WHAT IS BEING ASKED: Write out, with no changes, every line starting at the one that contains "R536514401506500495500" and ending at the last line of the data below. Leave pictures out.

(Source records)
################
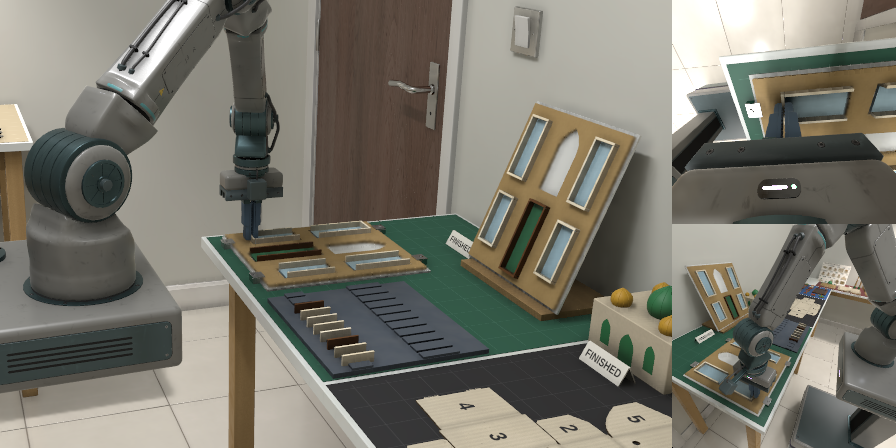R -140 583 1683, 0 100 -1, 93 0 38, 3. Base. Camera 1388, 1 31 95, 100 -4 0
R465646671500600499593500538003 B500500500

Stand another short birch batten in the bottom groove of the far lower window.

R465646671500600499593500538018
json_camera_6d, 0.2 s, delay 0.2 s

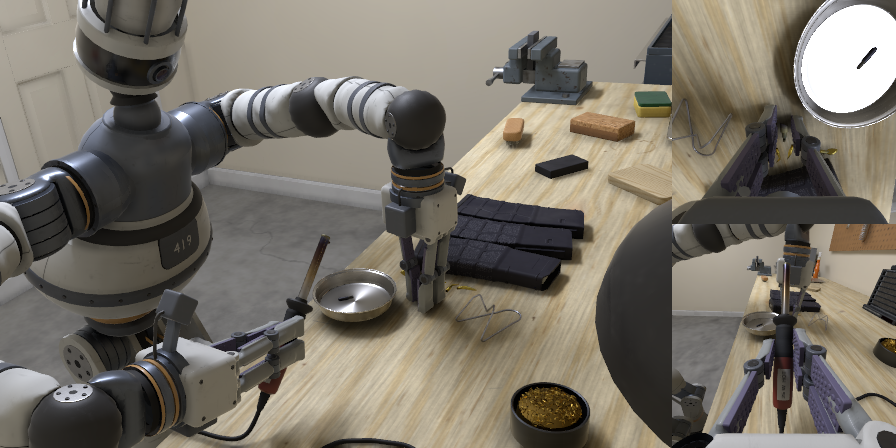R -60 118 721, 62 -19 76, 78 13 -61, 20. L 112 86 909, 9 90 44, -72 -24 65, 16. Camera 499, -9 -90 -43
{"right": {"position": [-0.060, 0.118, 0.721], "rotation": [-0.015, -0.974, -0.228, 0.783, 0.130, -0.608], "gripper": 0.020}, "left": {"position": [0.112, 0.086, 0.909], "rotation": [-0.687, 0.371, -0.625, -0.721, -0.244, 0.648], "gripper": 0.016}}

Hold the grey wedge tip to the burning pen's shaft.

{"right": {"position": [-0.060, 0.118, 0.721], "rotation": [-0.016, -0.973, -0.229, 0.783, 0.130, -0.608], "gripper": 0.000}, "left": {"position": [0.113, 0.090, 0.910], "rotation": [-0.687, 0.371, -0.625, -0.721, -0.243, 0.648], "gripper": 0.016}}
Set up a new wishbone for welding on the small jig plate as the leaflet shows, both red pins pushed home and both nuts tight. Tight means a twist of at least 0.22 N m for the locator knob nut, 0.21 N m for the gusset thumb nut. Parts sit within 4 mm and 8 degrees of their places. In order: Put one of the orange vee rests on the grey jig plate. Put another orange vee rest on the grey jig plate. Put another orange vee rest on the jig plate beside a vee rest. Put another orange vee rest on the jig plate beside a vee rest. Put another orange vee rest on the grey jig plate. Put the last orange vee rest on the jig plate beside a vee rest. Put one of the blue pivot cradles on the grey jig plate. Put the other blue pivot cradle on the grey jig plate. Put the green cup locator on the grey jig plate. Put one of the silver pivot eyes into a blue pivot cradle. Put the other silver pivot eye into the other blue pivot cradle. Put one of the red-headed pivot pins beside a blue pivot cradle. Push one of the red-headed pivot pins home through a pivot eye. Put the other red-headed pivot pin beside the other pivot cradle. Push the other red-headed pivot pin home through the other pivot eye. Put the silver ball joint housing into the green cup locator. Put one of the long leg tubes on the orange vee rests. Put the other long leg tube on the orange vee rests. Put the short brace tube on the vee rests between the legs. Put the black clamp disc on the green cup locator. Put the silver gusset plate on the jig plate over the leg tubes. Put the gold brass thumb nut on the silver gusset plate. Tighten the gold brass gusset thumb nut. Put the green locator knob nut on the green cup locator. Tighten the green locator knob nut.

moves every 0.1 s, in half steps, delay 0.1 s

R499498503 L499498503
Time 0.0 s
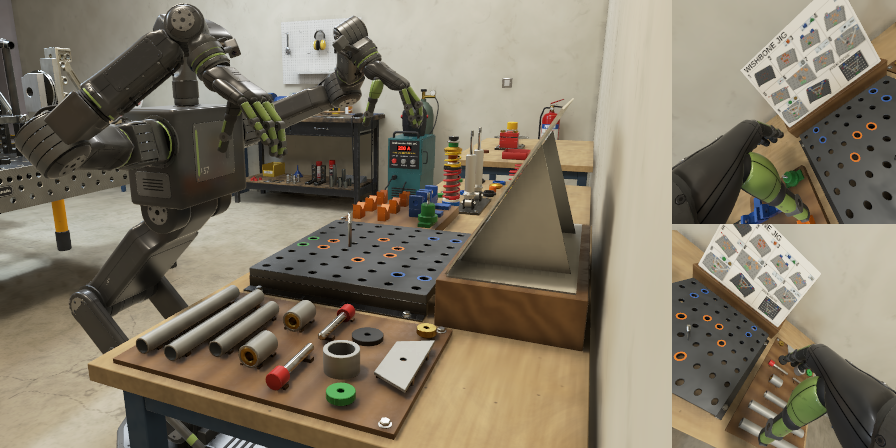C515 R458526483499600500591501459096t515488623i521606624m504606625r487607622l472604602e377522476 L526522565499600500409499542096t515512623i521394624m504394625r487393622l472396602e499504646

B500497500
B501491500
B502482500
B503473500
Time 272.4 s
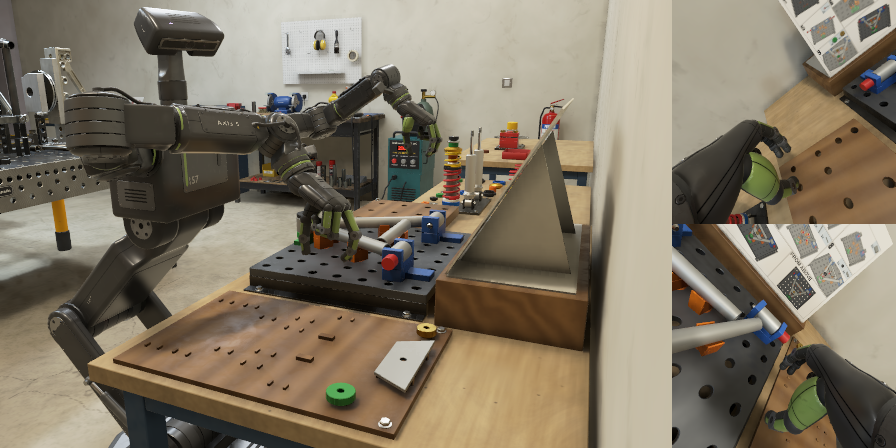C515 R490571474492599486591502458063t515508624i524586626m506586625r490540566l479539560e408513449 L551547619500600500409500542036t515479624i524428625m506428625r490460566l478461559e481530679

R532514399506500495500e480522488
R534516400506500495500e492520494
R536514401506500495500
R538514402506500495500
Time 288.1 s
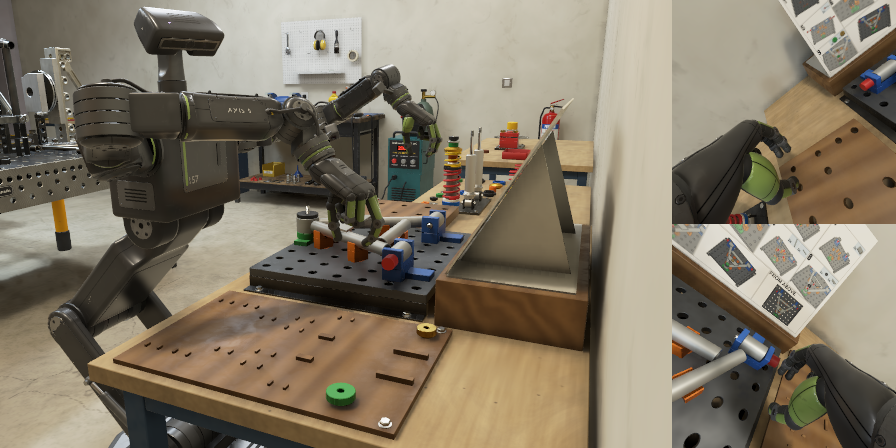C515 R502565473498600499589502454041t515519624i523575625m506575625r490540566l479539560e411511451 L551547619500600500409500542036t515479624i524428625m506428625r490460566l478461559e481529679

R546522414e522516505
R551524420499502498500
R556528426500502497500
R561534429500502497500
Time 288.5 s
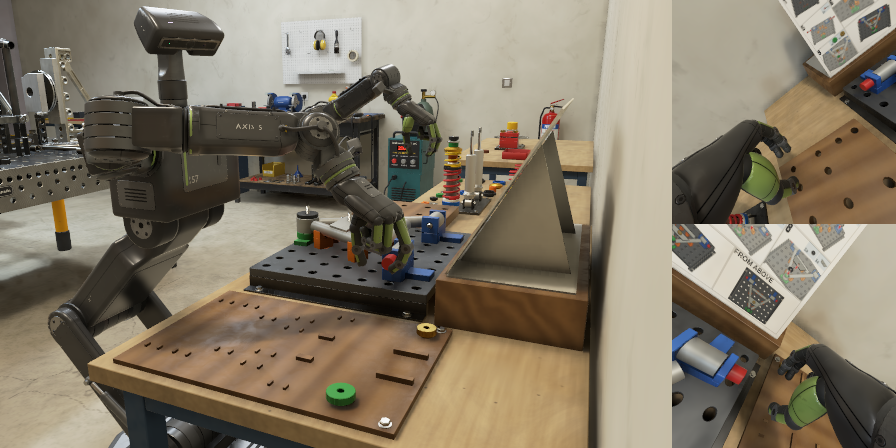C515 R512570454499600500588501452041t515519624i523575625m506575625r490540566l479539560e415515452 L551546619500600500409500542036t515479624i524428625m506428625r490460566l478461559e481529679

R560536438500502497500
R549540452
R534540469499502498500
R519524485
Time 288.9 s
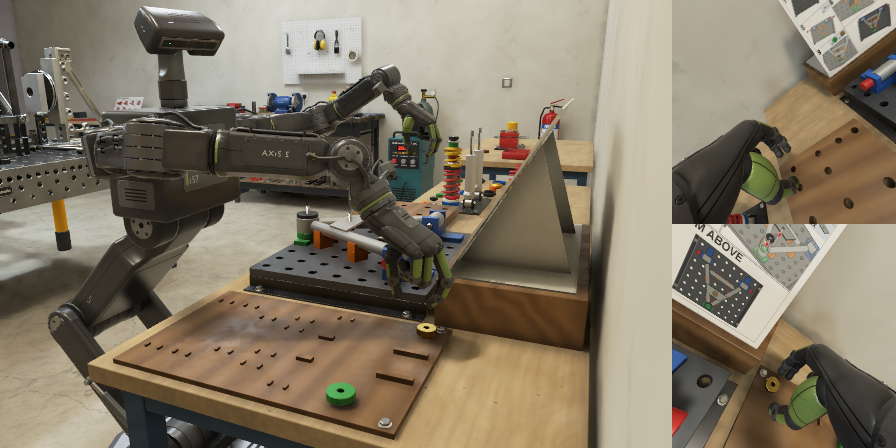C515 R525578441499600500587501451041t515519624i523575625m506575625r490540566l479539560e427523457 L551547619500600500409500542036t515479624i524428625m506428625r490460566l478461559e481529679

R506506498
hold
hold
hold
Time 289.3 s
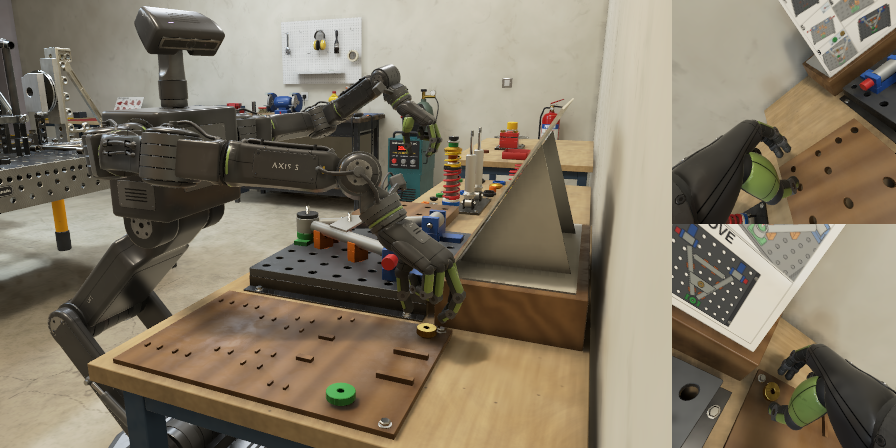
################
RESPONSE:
R536514401506500495500
R538514402506500495500
Time 288.1 s
C515 R502565473498600499589502454041t515519624i523575625m506575625r490540566l479539560e411511451 L551547619500600500409500542036t515479624i524428625m506428625r490460566l478461559e481529679

R546522414e522516505
R551524420499502498500
R556528426500502497500
R561534429500502497500
Time 288.5 s
C515 R512570454499600500588501452041t515519624i523575625m506575625r490540566l479539560e415515452 L551546619500600500409500542036t515479624i524428625m506428625r490460566l478461559e481529679

R560536438500502497500
R549540452
R534540469499502498500
R519524485
Time 288.9 s
C515 R525578441499600500587501451041t515519624i523575625m506575625r490540566l479539560e427523457 L551547619500600500409500542036t515479624i524428625m506428625r490460566l478461559e481529679

R506506498
hold
hold
hold
Time 289.3 s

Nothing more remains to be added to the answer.